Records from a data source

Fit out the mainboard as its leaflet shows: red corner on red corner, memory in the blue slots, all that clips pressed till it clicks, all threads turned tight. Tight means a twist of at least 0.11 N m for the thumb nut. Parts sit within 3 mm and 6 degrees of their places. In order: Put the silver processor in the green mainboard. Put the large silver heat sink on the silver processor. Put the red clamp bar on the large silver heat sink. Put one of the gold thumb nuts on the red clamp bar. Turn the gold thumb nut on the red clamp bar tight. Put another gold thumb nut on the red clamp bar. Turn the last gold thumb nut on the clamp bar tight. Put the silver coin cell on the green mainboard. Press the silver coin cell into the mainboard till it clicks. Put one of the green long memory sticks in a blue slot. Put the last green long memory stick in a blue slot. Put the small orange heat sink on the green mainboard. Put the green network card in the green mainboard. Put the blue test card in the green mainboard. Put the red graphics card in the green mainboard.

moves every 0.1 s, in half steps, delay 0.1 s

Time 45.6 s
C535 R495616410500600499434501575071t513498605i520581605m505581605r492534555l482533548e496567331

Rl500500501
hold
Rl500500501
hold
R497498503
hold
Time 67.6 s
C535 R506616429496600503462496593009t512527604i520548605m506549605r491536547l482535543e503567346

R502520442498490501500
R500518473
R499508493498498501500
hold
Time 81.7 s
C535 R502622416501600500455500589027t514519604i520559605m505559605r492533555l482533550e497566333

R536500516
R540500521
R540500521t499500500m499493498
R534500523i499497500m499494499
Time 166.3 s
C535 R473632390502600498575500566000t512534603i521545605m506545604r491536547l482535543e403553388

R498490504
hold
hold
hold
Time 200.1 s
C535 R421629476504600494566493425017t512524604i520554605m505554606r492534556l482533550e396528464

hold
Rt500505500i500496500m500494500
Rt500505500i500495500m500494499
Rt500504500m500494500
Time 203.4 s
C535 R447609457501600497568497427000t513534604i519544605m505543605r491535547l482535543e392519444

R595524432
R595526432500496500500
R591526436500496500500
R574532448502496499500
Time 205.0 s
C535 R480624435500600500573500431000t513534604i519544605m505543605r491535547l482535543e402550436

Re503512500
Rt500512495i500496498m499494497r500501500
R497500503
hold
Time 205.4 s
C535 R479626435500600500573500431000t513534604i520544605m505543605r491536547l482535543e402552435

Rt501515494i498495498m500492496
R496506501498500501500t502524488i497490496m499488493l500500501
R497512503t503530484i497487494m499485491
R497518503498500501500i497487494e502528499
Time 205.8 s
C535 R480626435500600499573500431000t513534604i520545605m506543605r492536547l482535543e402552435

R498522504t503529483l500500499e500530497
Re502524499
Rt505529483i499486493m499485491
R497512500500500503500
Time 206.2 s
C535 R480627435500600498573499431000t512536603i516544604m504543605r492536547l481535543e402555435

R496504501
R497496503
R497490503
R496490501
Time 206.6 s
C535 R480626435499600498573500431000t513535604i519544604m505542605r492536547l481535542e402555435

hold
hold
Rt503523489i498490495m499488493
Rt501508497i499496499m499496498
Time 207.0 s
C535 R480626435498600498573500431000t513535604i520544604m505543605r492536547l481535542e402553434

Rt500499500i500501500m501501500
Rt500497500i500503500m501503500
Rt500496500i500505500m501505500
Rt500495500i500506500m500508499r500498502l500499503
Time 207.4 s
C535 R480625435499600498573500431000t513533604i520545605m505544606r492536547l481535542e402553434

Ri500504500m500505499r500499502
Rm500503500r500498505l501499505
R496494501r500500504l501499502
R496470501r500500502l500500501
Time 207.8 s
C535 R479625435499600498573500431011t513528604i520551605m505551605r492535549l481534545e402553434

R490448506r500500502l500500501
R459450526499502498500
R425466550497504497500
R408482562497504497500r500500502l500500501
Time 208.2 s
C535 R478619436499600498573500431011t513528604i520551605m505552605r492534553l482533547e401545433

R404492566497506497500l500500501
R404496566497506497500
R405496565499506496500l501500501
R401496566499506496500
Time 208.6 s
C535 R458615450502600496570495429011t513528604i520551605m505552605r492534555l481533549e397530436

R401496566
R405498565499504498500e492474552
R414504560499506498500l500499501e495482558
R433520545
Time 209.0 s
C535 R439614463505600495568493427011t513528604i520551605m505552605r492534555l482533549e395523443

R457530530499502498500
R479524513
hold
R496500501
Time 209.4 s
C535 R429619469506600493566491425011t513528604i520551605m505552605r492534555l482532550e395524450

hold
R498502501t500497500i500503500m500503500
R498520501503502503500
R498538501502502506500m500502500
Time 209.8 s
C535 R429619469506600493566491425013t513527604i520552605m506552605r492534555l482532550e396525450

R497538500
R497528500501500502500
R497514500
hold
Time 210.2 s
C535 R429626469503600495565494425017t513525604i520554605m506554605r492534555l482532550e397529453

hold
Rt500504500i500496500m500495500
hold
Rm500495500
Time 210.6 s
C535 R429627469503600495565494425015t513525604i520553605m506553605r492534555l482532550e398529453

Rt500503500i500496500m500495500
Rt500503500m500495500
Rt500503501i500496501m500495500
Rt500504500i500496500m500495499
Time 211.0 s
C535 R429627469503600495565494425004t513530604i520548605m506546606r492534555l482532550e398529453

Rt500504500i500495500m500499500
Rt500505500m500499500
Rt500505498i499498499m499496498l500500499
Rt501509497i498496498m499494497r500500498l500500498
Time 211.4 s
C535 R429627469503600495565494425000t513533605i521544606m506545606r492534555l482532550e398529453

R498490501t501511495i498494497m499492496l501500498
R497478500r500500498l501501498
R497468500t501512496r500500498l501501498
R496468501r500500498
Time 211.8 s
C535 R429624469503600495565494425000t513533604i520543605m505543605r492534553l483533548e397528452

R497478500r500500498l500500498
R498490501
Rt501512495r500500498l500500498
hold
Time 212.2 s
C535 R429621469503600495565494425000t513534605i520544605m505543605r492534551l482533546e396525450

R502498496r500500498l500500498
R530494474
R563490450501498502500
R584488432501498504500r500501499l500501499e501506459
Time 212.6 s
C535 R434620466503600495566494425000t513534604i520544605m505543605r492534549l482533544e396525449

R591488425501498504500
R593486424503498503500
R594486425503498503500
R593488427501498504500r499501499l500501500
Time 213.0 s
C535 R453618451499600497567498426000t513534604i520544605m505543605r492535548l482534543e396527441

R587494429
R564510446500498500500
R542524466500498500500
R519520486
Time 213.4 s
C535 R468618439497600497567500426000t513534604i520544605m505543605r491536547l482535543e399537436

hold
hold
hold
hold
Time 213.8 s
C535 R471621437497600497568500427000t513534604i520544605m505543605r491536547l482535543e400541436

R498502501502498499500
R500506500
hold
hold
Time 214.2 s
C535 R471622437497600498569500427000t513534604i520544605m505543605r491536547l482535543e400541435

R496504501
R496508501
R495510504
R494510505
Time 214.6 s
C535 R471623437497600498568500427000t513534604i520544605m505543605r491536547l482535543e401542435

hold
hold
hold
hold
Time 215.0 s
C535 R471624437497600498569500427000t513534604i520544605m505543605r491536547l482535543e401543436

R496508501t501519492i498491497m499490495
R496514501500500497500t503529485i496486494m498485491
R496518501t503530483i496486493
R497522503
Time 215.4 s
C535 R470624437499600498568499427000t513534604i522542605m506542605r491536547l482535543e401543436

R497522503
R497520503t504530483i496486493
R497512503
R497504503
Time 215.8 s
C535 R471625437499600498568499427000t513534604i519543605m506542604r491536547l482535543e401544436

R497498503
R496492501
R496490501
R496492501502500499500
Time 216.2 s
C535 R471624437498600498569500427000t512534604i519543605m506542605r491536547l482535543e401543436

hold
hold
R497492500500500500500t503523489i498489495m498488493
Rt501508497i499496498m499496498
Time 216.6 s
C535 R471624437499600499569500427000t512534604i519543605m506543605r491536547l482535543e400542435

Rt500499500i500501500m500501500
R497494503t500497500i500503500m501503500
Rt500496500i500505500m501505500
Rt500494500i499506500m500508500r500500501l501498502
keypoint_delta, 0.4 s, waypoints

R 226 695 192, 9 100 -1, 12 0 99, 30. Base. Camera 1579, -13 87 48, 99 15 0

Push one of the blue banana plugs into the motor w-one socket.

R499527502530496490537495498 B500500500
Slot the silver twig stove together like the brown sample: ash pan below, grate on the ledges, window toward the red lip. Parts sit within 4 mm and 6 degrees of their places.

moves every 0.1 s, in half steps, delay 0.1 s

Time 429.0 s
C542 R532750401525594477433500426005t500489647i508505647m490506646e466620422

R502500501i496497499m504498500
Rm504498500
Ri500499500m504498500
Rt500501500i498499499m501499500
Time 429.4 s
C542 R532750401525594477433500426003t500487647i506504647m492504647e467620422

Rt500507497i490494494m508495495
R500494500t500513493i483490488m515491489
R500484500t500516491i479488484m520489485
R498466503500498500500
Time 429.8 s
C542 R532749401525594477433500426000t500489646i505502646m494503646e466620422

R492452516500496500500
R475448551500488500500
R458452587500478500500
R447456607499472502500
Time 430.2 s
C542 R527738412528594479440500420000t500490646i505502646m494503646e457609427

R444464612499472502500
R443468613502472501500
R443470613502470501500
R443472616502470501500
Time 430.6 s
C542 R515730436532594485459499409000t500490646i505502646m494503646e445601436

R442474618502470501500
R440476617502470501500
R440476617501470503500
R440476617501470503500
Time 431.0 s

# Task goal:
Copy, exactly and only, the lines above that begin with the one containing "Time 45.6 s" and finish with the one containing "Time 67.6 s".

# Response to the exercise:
Time 45.6 s
C535 R495616410500600499434501575071t513498605i520581605m505581605r492534555l482533548e496567331

Rl500500501
hold
Rl500500501
hold
R497498503
hold
Time 67.6 s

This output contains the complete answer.